17:09:36 <jgriffith> creiht: In the case of LVM would the device still be considered as mounted?
17:09:41 <winston-d> creiht, so 'shutdown' a instance doesn't automatically detach volume?
17:10:18 <jgriffith> err... that last part didn't really make sense I don't think
17:10:26 <creiht> winston-d: it doesn't
17:10:44 <jgriffith> creiht: winston-d Would that be something we should implement?

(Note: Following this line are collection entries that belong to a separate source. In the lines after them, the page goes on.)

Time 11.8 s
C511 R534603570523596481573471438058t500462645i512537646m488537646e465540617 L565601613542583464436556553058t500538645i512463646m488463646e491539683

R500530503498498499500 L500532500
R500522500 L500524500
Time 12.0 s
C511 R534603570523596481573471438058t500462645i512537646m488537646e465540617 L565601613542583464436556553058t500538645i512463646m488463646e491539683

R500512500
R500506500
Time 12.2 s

17:10:45 <creiht> jgriffith: when a volume is attached, it can't be attached to another instance
17:10:58 <jgriffith> creiht: Yeah, understand
17:11:01 <creiht> jgriffith: I don't think we want to auto-detach on shutdown
17:11:14 <winston-d> creiht, then i think we should allow detach from shutdown instance.
17:11:15 <creiht> as you want volumes to persist if you reboot
17:11:23 <creiht> that's what I was thinking
17:11:36 <winston-d> creiht, i agree
17:11:38 <creiht> I just don't think anyone else has really thought it through
17:12:01 <creiht> it is one of those edge cases you don't think about until you have a customer trying to do it :)

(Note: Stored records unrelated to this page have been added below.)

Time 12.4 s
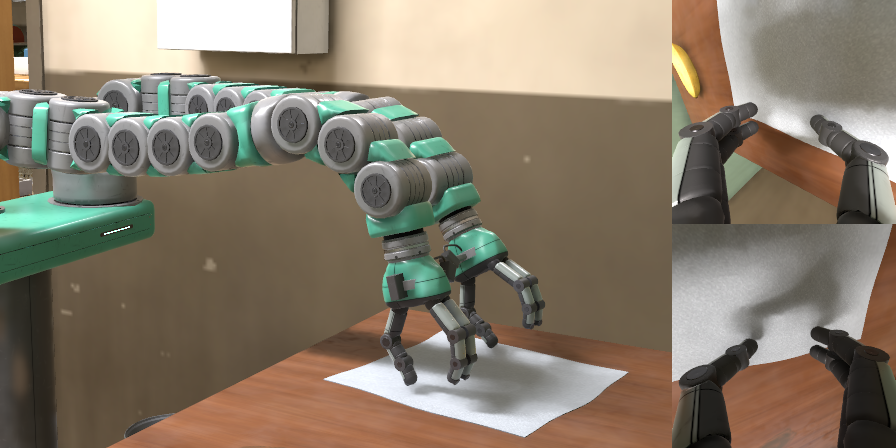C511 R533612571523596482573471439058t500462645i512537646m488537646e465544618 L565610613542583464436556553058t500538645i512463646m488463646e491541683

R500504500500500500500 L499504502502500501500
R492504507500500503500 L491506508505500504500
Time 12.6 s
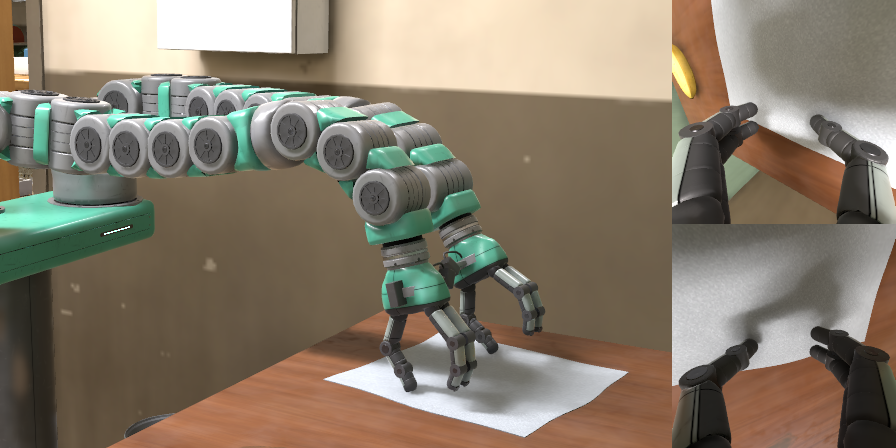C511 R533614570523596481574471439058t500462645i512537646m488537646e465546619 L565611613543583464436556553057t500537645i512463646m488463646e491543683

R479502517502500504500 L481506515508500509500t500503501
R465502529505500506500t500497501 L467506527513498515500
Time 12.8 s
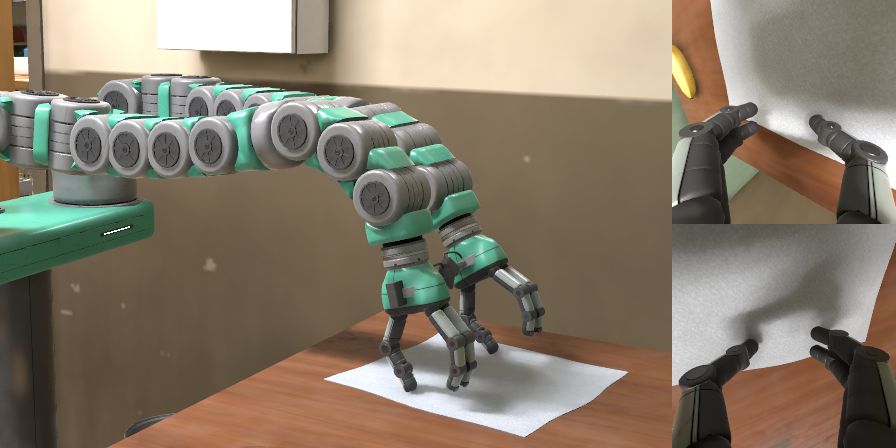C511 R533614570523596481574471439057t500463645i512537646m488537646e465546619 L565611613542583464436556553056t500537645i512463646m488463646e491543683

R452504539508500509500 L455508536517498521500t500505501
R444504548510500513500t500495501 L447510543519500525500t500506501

17:12:09 <jgriffith> creiht: winston-d Seems like a good case to me
17:12:22 <jgriffith> Grizzly, we'll do a blueprint
17:12:33 <jgriffith> Seems like the best answer
17:12:44 <winston-d> what if someone live migrate a instance with volume attached? how are we dealing with this case?
17:12:56 <jgriffith> although I still have to understand the case of shutting down an instance and restarting it
17:13:05 <jgriffith> Didn't know/think you could even do that
17:13:22 <creiht> winston-d: in that case they are detached and re-attached
17:13:39 <winston-d> jgriffith, hotplug
17:13:50 <winston-d> creiht, yeah, that's what i guess.
17:13:51 <rongze> jgriffith, what blueprint?
17:14:07 <jgriffith> rongze: I was suggesting that a blueprint should be created for:
17:14:19 <jgriffith> allowing detach from an instance that is shutdown
17:14:41 <winston-d> as well as attach to an instance that is shutdown?
17:14:51 <jgriffith> winston-d: Ooops.. yes, forgot that part
17:14:57 <rongze> nice blueprint
17:15:02 <jgriffith> :)
17:15:07 <jgriffith> Pretty cool actually
17:15:31 <rongze> using mobilephone to login irc is too bad....
17:15:36 <jgriffith> LOL
17:15:44 <jgriffith> I tried that once... no fun
17:16:08 <jgriffith> creiht: does that sum up what you were thinking?
17:16:16 <winston-d> if you're just lurking... it might be ok
17:16:20 <creiht> jgriffith: I believe so
17:16:46 <jgriffith> cool, we can add additional thoughts/ideas once we get a blueprint posted
17:16:57 <creiht> thx
17:17:10 <jgriffith> creiht: Grizzly-1
17:17:34 <jgriffith> Alright... I've gotta run unfortunately
17:17:54 <jgriffith> Thanks everyone!